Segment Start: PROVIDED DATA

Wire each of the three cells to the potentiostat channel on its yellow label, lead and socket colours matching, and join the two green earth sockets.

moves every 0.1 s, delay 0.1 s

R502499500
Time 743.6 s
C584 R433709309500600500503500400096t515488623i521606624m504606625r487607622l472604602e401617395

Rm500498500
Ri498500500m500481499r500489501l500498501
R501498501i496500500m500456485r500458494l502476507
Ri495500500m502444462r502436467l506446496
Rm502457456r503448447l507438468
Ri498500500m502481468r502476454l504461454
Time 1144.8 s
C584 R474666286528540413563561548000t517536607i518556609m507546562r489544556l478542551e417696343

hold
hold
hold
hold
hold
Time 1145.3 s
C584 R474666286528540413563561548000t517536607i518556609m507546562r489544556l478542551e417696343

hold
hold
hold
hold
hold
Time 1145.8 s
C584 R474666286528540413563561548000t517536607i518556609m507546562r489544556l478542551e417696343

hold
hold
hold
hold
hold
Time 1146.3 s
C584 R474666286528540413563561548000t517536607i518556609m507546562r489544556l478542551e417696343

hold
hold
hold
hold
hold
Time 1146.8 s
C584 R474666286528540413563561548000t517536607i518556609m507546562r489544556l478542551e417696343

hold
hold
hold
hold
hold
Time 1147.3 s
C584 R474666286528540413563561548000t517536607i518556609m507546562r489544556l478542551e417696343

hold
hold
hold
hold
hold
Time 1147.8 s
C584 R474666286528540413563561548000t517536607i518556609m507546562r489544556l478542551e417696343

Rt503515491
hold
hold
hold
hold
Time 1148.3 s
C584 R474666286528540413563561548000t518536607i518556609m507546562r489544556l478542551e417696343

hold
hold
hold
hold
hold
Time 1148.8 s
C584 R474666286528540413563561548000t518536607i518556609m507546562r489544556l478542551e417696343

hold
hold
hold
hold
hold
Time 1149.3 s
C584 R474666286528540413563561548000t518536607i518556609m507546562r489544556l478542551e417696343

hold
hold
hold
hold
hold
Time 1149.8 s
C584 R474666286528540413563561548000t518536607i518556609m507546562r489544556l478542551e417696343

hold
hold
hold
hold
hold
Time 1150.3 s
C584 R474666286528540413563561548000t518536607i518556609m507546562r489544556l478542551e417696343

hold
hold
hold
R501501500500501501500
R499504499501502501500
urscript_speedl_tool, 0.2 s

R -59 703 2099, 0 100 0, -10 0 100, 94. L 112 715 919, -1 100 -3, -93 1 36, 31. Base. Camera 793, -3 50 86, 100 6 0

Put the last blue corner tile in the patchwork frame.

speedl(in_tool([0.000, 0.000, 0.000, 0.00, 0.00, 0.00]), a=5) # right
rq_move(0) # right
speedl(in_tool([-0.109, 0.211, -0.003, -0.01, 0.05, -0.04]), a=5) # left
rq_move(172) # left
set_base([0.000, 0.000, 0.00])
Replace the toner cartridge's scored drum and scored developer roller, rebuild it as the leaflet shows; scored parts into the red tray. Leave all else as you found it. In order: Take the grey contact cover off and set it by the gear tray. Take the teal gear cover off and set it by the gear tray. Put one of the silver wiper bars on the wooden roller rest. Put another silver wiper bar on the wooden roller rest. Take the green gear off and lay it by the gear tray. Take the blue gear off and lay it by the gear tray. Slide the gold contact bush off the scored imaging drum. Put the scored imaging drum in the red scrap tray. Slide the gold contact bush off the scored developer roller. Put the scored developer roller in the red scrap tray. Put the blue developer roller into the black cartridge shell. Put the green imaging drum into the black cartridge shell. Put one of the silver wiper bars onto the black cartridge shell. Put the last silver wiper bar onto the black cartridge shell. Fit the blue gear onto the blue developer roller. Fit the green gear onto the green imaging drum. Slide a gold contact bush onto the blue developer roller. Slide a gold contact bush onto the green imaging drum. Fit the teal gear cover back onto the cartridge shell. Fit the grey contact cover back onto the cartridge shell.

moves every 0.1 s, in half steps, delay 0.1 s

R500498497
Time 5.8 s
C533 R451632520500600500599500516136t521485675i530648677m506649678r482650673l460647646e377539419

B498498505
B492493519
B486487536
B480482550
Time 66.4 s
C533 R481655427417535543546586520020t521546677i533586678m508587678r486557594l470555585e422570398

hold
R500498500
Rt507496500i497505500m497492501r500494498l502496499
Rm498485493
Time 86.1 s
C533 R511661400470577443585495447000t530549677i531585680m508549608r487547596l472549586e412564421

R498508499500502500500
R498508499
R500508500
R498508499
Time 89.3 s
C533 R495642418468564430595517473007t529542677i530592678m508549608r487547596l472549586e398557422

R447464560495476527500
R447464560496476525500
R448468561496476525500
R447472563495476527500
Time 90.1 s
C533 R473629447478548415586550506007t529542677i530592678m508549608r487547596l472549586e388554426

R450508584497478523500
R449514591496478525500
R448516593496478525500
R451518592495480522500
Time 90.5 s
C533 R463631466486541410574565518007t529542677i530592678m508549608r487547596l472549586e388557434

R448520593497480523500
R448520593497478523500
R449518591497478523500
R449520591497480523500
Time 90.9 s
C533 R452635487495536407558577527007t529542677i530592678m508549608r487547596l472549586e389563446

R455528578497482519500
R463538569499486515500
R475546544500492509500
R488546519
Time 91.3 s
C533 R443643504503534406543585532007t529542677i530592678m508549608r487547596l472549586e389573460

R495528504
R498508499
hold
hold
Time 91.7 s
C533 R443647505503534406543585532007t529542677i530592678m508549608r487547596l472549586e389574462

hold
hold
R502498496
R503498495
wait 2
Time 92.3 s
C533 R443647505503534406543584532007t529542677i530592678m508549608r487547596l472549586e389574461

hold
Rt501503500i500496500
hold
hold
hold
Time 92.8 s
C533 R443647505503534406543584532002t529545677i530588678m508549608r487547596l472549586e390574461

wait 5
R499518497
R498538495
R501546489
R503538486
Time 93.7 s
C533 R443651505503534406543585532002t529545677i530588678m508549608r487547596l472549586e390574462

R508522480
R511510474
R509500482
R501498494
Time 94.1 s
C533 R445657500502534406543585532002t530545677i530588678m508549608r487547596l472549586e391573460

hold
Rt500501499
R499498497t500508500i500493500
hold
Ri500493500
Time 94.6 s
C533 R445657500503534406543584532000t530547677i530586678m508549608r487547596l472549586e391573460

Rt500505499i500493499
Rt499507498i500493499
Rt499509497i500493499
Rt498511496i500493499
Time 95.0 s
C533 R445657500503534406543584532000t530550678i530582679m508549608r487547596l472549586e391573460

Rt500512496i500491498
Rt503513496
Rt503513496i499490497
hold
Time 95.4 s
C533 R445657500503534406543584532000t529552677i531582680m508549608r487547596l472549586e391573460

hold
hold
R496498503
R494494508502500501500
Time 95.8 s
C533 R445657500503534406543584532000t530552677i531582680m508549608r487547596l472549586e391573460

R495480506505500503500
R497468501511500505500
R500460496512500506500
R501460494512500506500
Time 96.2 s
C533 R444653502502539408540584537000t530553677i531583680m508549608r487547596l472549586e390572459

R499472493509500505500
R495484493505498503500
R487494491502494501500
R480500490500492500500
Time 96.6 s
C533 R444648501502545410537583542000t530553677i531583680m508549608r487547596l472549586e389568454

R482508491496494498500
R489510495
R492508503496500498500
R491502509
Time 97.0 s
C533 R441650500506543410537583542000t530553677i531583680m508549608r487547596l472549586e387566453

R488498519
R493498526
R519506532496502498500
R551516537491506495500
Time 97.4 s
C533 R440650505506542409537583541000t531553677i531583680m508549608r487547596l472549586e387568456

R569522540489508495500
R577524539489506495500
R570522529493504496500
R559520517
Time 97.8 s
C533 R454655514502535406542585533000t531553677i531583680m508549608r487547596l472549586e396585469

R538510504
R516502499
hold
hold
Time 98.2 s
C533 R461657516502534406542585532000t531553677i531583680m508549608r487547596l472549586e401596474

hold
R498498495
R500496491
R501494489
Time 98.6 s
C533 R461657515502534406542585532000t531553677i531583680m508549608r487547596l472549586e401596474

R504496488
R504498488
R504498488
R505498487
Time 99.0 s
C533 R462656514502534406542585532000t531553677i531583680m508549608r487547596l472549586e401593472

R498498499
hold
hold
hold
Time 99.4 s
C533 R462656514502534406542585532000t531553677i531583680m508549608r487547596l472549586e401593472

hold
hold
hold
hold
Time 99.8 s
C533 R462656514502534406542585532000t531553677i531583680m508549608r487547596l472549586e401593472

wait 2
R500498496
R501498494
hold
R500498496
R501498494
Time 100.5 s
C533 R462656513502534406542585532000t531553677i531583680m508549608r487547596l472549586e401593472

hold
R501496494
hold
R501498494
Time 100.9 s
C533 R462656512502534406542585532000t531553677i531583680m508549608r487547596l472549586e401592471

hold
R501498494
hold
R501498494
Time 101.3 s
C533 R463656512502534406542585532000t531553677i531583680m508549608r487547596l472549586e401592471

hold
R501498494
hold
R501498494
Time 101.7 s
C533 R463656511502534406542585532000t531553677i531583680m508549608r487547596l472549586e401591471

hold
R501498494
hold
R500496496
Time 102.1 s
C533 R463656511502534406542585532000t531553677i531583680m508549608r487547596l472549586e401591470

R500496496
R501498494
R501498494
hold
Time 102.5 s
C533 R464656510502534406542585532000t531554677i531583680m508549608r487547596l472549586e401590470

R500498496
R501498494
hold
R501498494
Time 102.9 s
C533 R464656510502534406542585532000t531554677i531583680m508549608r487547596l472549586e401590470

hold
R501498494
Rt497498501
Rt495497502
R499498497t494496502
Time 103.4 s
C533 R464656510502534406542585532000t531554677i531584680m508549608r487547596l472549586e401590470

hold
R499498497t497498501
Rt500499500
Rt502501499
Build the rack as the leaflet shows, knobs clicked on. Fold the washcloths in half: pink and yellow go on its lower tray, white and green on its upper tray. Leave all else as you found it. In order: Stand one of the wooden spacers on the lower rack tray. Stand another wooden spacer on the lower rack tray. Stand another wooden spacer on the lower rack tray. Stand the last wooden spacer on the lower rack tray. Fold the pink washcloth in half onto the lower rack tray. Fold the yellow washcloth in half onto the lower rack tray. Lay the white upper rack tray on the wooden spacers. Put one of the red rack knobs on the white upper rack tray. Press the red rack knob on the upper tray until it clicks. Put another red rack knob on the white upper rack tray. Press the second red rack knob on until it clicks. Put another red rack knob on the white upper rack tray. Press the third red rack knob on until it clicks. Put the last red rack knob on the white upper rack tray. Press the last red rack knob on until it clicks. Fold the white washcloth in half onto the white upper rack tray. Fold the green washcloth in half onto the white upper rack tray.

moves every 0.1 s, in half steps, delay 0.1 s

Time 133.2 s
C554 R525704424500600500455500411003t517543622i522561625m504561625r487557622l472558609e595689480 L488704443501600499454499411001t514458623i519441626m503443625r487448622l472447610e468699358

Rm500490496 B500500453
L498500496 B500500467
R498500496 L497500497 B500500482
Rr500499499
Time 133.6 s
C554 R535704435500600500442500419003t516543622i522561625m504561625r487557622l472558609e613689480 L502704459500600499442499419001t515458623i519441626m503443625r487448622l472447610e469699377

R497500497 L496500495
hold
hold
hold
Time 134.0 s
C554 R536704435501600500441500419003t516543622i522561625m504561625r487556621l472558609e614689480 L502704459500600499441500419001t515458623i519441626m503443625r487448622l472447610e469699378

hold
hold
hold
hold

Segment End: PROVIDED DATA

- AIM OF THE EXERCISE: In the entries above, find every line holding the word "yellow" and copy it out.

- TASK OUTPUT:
Wire each of the three cells to the potentiostat channel on its yellow label, lead and socket colours matching, and join the two green earth sockets.
Build the rack as the leaflet shows, knobs clicked on. Fold the washcloths in half: pink and yellow go on its lower tray, white and green on its upper tray. Leave all else as you found it. In order: Stand one of the wooden spacers on the lower rack tray. Stand another wooden spacer on the lower rack tray. Stand another wooden spacer on the lower rack tray. Stand the last wooden spacer on the lower rack tray. Fold the pink washcloth in half onto the lower rack tray. Fold the yellow washcloth in half onto the lower rack tray. Lay the white upper rack tray on the wooden spacers. Put one of the red rack knobs on the white upper rack tray. Press the red rack knob on the upper tray until it clicks. Put another red rack knob on the white upper rack tray. Press the second red rack knob on until it clicks. Put another red rack knob on the white upper rack tray. Press the third red rack knob on until it clicks. Put the last red rack knob on the white upper rack tray. Press the last red rack knob on until it clicks. Fold the white washcloth in half onto the white upper rack tray. Fold the green washcloth in half onto the white upper rack tray.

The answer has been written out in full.